We operate in a world where many risks – climate stress, new technologies, geopolitical dynamics – do not come with solid historical data. Waiting for certainty is not an option.
Technical complexity is no longer a specialist concern at the edge of business strategy. It sits at the centre of transformation, resilience and competitiveness. In this conversation, Paul Johannes Spittau, Head of Group Carrier Relations and Mediation, at GrECo Group speaks with Gerald Netal, Head of Corporate Business at VIG, one of Europe’s major international insurance and financial services companies. Together, they explore why businesses need the confidence to act before certainty arrives and why better decisions begin with a clearer understanding of risk.
Where Courage is Tested
Spittau: We often talk about confronting technical uncertainty without resorting to fear or oversimplification. In your experience, where is that ability most tested in real corporate decision-making?
Netal: Most of all where time pressure meets uncertainty: when supply chains are fragile, geopolitical tensions rise, or major investments have to be made without full visibility. That is the point where companies either stay decisive or become trapped in analysis and caution.
For me, engineering courage means not postponing decisions, but making them consciously under uncertainty, based on a clear understanding of the technical reality.
Making the abstract concrete
Spittau: One of the things that comes up again and again is the link between technical and financial risk. It sounds straightforward in theory, but where does it become genuinely difficult in practice?
Netal: The difficulty begins where small technical causes can trigger major economic consequences. On paper, the connection is obvious. In reality, it only becomes meaningful once people see how quickly a technical issue can turn into a business problem.
I often see boardroom discussions change completely once technical risks are translated into financial scenarios. When a potential vulnerability becomes a quantified business interruption or earnings impact, decision-making becomes much clearer.
This is also where insurance plays a crucial role: it doesn’t just make risks visible; it makes them bearable. Many investments would simply not happen without that layer of risk transfer.
Spittau: And that is often the moment when the discussion changes at board level, isn’t it?
Netal: Absolutely. A production or infrastructure risk may first look like an operational issue, but once engineering insight translates it into downtime scenarios, supply chain disruption or revenue impact, it becomes a strategic discussion.
At that point, it’s no longer about “fixing a problem”; it’s about protecting earnings, resilience, and long-term competitiveness.
Courage under uncertainty
Spittau: That matters even more today because so many of the risks companies face no longer come with clean data or reliable benchmarks. How do organisations avoid paralysis when certainty simply is not available?
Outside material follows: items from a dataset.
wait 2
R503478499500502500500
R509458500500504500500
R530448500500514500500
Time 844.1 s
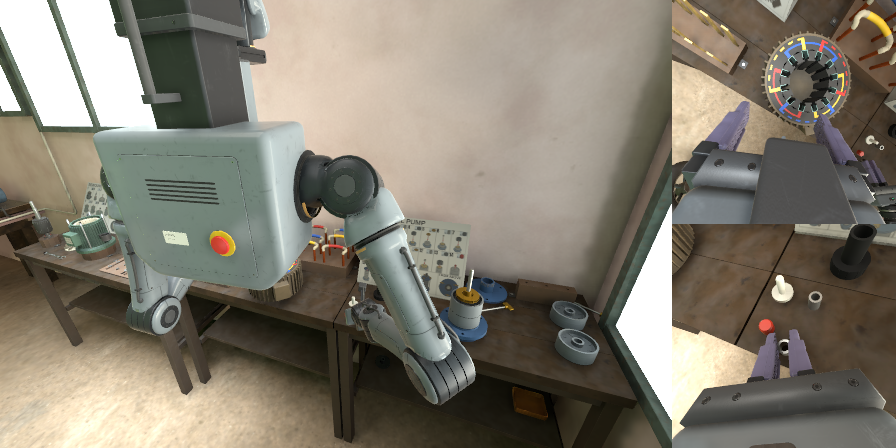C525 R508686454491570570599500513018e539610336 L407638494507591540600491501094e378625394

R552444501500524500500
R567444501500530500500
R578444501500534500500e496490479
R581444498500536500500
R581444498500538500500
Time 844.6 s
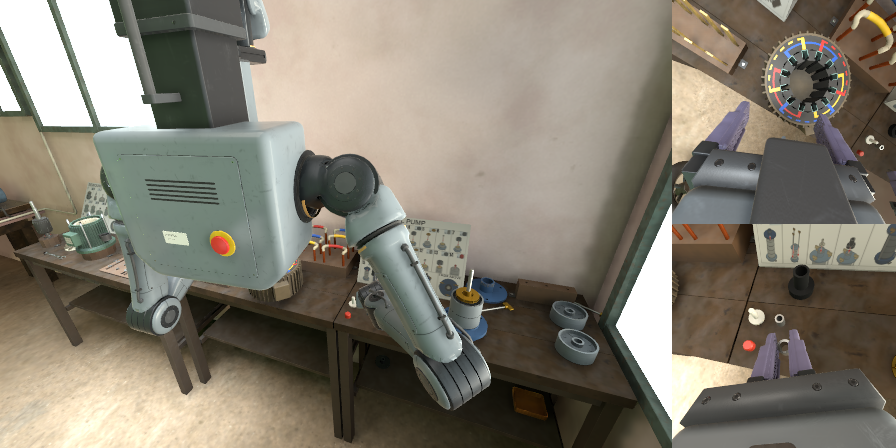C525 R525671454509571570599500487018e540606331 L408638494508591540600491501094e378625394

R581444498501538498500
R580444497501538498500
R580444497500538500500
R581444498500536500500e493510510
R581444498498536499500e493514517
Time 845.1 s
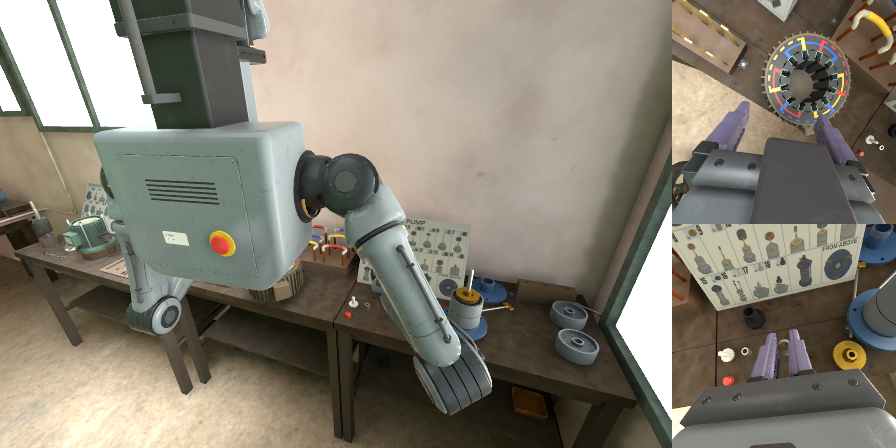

Netal: We operate in a world where many risks – climate stress, new technologies, geopolitical dynamics – do not come with solid historical data. Waiting for certainty is not an option.
The way forward is to work with structured scenarios rather than perfect data. But this requires clarity on one key question: what risks can and do we actually want to take as a company?
That’s both a financial question – capital, liquidity, earnings volatility – and a question of values, reputation, and strategic direction. Companies that understand these boundaries can act decisively without losing control.
Spittau: And that is where the distinction becomes important: when does courage stop being courage and start becoming recklessness?
Netal: For me, the difference is discipline. Courage is based on a structured understanding of uncertainty. Recklessness ignores it.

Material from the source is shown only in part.